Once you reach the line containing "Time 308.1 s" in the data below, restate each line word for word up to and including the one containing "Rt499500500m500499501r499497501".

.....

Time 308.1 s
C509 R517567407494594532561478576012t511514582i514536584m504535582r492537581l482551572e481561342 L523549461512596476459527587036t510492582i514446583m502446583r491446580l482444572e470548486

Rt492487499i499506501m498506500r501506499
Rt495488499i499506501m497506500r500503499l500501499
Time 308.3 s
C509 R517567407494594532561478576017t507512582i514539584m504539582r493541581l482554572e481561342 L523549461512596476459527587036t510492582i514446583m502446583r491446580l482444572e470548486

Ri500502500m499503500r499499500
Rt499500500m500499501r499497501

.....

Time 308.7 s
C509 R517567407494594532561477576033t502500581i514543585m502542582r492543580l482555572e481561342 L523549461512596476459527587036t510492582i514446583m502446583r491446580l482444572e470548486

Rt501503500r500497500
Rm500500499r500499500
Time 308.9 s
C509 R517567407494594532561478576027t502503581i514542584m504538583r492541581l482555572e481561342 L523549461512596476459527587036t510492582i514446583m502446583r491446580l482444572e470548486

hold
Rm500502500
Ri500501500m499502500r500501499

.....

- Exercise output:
Time 308.1 s
C509 R517567407494594532561478576012t511514582i514536584m504535582r492537581l482551572e481561342 L523549461512596476459527587036t510492582i514446583m502446583r491446580l482444572e470548486

Rt492487499i499506501m498506500r501506499
Rt495488499i499506501m497506500r500503499l500501499
Time 308.3 s
C509 R517567407494594532561478576017t507512582i514539584m504539582r493541581l482554572e481561342 L523549461512596476459527587036t510492582i514446583m502446583r491446580l482444572e470548486

Ri500502500m499503500r499499500
Rt499500500m500499501r499497501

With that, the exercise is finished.